CLINICAL VIGNET TE
Non-simultaneous two-stage detection of spontaneous bilateral isthmic tubal pregnancy
Agnieszka Gardyszewska1, Agnieszka Dobrowolska-Redo1, Krzysztof Czajkowski1, Roman Smolarczyk2, Piotr Roszkowski1
12nd Department of Obstetrics and Gynecology, Warsaw Medical University, Poland
2Department of Gnecological Endocrinology, Warsaw Medical University, Poland
Corresponding author:
Agnieszka Dobrowolska-Redo
2nd Department of Obstetrics and Gynecology, Warsaw Medical University
Karowa St. 2, 00–315 Warsaw, Poland
tel.: +48 22 5966 421, fax: +48 22 5966 487, e-mail: agnieszka.dobrowolskaredo@gmail.com
INTRODUCTION
The incidence of ectopic pregnancies ranges between 1.5 and 2% of all pregnancies. The surmised risk factors for ectopic implantation include advanced maternal age, endometriosis, a history of adnexitis, a history of tubal pregnancies and tubal surgeries, pelvic adhesions, and congenital defects of the uterus. Bilateral tubal pregnancies are very rare. The incidence of these pregnancies ranges between 1/1.580 and 1/725 of all ectopic pregnancies.
CASE REPORT
The patient, aged 27, was admitted to our hospital in December 2011 due to suspected ectopic pregnancy and genital spotting persisting for 9 days. The patient reported no history of chronic diseases or surgeries. The pregnancy was her first. She had never used contraception, could not remember the date of her last menstrual period, and had had no sexual intercourse for 3 weeks.

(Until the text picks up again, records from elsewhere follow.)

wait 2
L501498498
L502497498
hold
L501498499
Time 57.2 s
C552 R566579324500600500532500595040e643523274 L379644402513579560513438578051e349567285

A transvaginal ultrasound scan revealed a structure with a diameter of 18 mm located next to the left ovary. The β-hCG level was 1.219 mIU/mL. The patient was qualified for a laparoscopic procedure. The surgery revealed a retroverted uterine trunk of normal size and ovaries and a right fallopian tube of normal shape and condition. The isthmus of the left fallopian tube was dilated up to 2 cm along a section of 2 cm and was cyanosed. Tubal milking with tissue removal was performed. A histopathological examination confirmed the presence of chorionic villi in the collected material.
The follow-up β-hCG level, as measured 10 days after the surgery, was 3.300 mIU/mL. The patient did not agree to be hospitalized.
The patient reported to the hospital 21 days after the laparoscopy. A transvaginal ultrasound scan revealed a lesion with a diameter of 37 mm located in the vicinity of the right adnexa. The surgery revealed dilation of the isthmus of the right fallopian tube that was 25 mm in diameter and 40 mm in length. A histopathological examination revealed the presence of a trophoblast and chorionic villi within the tube.
DISCUSSION
There are many theories regarding the development of such pregnancies. One theory includes polyovulation, with fertilized oocytes undergoing pathological implantation in both fallopian tubes. Another possibility may involve migration of trophoblast cells from one tube into the another. Another potential theory involves ovulation in the initial stages of pregnancy.
In our case, the pregnancy within the second tube could not be observed during the first surgery. Despite the fact that laparoscopy appears to be the best imaging technique for ectopic pregnancies, the rate of undetected pregnancies ranges between 3 and 4%.
The symptoms of bilateral tubal pregnancy are similar to the symptoms of unilateral tubal pregnancy. The diagnosis is most often made during surgery. In case of our patient, the second ectopic pregnancy was not manifested during the early postoperative period. The suspicion of persistent ectopic pregnancy was proposed on the basis of β-hCG level monitoring. According to the available literature, the interval between the diagnoses of the first and second ectopic pregnancies ranges from several days to several weeks.